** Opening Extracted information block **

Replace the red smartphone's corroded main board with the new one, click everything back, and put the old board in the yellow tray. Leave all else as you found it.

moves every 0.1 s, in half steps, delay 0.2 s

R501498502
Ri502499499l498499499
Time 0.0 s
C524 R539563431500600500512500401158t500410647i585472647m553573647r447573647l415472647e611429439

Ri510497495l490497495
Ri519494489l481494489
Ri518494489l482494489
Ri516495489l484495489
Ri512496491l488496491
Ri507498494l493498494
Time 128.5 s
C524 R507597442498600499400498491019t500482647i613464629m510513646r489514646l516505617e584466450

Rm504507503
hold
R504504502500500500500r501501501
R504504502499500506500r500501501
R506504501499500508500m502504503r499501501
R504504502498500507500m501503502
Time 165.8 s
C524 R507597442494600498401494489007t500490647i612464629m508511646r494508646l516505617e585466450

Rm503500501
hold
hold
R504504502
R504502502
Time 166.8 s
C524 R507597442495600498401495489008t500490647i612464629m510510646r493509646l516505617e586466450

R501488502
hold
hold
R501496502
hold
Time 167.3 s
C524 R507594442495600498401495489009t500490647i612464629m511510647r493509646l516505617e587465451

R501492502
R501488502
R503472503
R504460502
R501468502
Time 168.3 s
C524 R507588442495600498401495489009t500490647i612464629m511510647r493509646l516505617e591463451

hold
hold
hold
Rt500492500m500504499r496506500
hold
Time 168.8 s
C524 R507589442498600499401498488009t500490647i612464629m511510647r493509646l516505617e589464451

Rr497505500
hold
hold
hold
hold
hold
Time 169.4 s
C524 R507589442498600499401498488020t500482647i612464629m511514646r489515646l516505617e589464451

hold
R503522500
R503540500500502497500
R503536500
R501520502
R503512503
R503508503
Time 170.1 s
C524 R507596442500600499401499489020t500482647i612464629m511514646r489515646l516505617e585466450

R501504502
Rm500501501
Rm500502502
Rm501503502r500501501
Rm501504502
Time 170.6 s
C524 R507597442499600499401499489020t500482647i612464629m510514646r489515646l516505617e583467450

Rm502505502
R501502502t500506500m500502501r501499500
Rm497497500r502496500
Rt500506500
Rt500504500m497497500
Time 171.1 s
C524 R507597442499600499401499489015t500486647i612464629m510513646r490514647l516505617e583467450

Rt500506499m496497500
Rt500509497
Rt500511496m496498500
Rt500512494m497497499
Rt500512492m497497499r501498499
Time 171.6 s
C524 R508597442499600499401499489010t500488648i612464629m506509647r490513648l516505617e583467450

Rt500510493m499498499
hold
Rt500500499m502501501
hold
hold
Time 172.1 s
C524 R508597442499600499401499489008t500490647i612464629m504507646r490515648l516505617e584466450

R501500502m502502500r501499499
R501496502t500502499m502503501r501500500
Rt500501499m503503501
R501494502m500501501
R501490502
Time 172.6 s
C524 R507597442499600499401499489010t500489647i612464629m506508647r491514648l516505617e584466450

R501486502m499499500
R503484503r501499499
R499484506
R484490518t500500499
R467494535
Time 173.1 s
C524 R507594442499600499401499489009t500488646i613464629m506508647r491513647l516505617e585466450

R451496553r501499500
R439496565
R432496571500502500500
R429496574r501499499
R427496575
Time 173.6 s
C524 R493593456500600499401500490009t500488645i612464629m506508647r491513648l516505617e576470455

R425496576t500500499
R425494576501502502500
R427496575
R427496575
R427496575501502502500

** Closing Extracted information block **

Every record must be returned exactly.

Replace the red smartphone's corroded main board with the new one, click everything back, and put the old board in the yellow tray. Leave all else as you found it.

moves every 0.1 s, in half steps, delay 0.2 s

R501498502
Ri502499499l498499499
Time 0.0 s
C524 R539563431500600500512500401158t500410647i585472647m553573647r447573647l415472647e611429439

Ri510497495l490497495
Ri519494489l481494489
Ri518494489l482494489
Ri516495489l484495489
Ri512496491l488496491
Ri507498494l493498494
Time 128.5 s
C524 R507597442498600499400498491019t500482647i613464629m510513646r489514646l516505617e584466450

Rm504507503
hold
R504504502500500500500r501501501
R504504502499500506500r500501501
R506504501499500508500m502504503r499501501
R504504502498500507500m501503502
Time 165.8 s
C524 R507597442494600498401494489007t500490647i612464629m508511646r494508646l516505617e585466450

Rm503500501
hold
hold
R504504502
R504502502
Time 166.8 s
C524 R507597442495600498401495489008t500490647i612464629m510510646r493509646l516505617e586466450

R501488502
hold
hold
R501496502
hold
Time 167.3 s
C524 R507594442495600498401495489009t500490647i612464629m511510647r493509646l516505617e587465451

R501492502
R501488502
R503472503
R504460502
R501468502
Time 168.3 s
C524 R507588442495600498401495489009t500490647i612464629m511510647r493509646l516505617e591463451

hold
hold
hold
Rt500492500m500504499r496506500
hold
Time 168.8 s
C524 R507589442498600499401498488009t500490647i612464629m511510647r493509646l516505617e589464451

Rr497505500
hold
hold
hold
hold
hold
Time 169.4 s
C524 R507589442498600499401498488020t500482647i612464629m511514646r489515646l516505617e589464451

hold
R503522500
R503540500500502497500
R503536500
R501520502
R503512503
R503508503
Time 170.1 s
C524 R507596442500600499401499489020t500482647i612464629m511514646r489515646l516505617e585466450

R501504502
Rm500501501
Rm500502502
Rm501503502r500501501
Rm501504502
Time 170.6 s
C524 R507597442499600499401499489020t500482647i612464629m510514646r489515646l516505617e583467450

Rm502505502
R501502502t500506500m500502501r501499500
Rm497497500r502496500
Rt500506500
Rt500504500m497497500
Time 171.1 s
C524 R507597442499600499401499489015t500486647i612464629m510513646r490514647l516505617e583467450

Rt500506499m496497500
Rt500509497
Rt500511496m496498500
Rt500512494m497497499
Rt500512492m497497499r501498499
Time 171.6 s
C524 R508597442499600499401499489010t500488648i612464629m506509647r490513648l516505617e583467450

Rt500510493m499498499
hold
Rt500500499m502501501
hold
hold
Time 172.1 s
C524 R508597442499600499401499489008t500490647i612464629m504507646r490515648l516505617e584466450

R501500502m502502500r501499499
R501496502t500502499m502503501r501500500
Rt500501499m503503501
R501494502m500501501
R501490502
Time 172.6 s
C524 R507597442499600499401499489010t500489647i612464629m506508647r491514648l516505617e584466450

R501486502m499499500
R503484503r501499499
R499484506
R484490518t500500499
R467494535
Time 173.1 s
C524 R507594442499600499401499489009t500488646i613464629m506508647r491513647l516505617e585466450

R451496553r501499500
R439496565
R432496571500502500500
R429496574r501499499
R427496575
Time 173.6 s
C524 R493593456500600499401500490009t500488645i612464629m506508647r491513648l516505617e576470455

R425496576t500500499
R425494576501502502500
R427496575
R427496575
R427496575501502502500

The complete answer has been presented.